Macklin told shareholders that the company’s subdued performance was largely due to the group’s reluctance to extend credit.
“Performance in December was not as good as expected, while January and February were very slow. We anticipate a difficult year especially in regards to mining related business,” Macklin said.
The bottom line was however above both management’s expectations in the first quarter against last year. This, Macklin said, was a result of good pricing structures and buying strategies. The trading division performed better than expected but the engineering business was a drag, he said.
The group opened a new outlet in Mount Pleasant, which is performing above expectations. He said the company’s Bindura branch had been closed, adding that there was need to review the whole branch network because some of the branches were performing below expectations.
“The Gweru and Bulawayo branches are dead, while the Mutare, Kwekwe, Masvingo as well as the Harare branches are doing well,” he said.
Powerspeed has 24 branches in total, nine of which are outside Harare. The company is one of the leading suppliers of electrical goods and services for domestic, commercial, industrial, mining, construction and agricultural purposes.
In the year to September 2011, the group’s turnover grew 40% to US$26,3 million from US$18 million in 2010.
The group said competitive pressures, combined with low capacity utilisation at its divisions, reduced gross margins to 28,4%.

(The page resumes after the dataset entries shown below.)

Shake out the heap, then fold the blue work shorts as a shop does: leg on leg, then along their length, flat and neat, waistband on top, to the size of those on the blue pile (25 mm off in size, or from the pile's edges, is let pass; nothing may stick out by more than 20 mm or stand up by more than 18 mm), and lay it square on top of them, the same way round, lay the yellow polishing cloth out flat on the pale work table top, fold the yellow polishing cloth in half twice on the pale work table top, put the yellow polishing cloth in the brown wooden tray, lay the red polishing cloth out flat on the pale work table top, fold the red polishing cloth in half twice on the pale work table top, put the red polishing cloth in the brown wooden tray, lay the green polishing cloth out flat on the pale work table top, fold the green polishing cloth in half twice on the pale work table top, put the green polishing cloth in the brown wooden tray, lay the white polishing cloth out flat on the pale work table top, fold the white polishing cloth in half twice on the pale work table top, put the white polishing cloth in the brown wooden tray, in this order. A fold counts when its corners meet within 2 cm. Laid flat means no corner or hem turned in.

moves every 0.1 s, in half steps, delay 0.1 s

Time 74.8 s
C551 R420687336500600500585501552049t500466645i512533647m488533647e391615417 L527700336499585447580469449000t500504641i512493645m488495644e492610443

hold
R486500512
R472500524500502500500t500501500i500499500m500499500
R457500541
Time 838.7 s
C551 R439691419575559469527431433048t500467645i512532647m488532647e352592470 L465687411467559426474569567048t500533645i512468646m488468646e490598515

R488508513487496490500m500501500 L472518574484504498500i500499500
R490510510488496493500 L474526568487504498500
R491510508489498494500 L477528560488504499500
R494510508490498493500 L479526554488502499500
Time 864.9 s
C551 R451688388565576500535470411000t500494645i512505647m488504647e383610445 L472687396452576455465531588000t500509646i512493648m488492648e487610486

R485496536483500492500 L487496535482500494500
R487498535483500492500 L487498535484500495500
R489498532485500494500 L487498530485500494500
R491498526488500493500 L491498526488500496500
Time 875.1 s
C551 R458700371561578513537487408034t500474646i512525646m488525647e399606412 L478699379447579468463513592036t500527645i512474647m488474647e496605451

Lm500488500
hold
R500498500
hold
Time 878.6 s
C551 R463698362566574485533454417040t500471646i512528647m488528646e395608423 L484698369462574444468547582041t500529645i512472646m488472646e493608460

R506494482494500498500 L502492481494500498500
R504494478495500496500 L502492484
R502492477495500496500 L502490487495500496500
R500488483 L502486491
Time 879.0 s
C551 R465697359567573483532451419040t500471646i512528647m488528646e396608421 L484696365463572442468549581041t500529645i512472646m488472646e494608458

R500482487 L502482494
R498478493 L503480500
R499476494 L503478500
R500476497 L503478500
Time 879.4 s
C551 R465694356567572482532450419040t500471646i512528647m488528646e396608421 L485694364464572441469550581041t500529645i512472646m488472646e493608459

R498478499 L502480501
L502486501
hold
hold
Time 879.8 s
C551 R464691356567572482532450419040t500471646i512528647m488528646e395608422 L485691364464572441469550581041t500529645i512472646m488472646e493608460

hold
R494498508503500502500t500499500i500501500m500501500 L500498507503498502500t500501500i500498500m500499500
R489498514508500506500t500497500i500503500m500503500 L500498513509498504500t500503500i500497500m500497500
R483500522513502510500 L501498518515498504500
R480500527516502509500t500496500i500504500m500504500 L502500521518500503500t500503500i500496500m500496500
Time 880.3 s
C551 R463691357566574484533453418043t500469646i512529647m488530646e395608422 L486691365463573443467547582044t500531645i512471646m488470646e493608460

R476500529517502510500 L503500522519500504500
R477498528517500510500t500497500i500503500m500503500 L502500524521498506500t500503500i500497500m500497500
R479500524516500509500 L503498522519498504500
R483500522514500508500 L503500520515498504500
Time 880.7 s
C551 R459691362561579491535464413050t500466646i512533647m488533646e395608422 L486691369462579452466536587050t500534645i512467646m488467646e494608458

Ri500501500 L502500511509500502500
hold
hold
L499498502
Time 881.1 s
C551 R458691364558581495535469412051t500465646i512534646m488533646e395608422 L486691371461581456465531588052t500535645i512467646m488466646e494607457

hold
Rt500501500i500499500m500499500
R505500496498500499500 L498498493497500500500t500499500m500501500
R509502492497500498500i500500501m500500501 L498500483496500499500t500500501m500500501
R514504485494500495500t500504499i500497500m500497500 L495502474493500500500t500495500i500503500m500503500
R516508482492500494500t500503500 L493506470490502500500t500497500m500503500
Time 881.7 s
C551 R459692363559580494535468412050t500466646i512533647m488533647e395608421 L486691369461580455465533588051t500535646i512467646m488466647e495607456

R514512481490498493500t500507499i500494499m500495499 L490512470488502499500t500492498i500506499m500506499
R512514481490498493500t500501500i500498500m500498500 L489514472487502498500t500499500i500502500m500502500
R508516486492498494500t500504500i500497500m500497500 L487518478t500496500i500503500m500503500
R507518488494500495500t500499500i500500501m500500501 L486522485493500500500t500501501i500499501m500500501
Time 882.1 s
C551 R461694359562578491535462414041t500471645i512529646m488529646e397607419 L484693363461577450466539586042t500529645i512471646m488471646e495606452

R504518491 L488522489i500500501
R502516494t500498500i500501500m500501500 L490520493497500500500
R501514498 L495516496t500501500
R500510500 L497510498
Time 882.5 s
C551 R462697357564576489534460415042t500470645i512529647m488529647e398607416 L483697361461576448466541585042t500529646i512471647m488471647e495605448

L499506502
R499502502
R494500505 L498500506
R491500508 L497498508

Management said there was a disproportionate growth in expenses, mainly as a result of general rising costs in the country. Borrowings increased in that same period from US$2,9million to US$3,8m, while the total cost of the borrowings came down from US$741 000 toUS$667 000 due to more favourable terms. The net result of the decrease in the cost of borrowings resulted in a 27% increase in net profit to US$460 000 from US$361 000. — Staff Writer.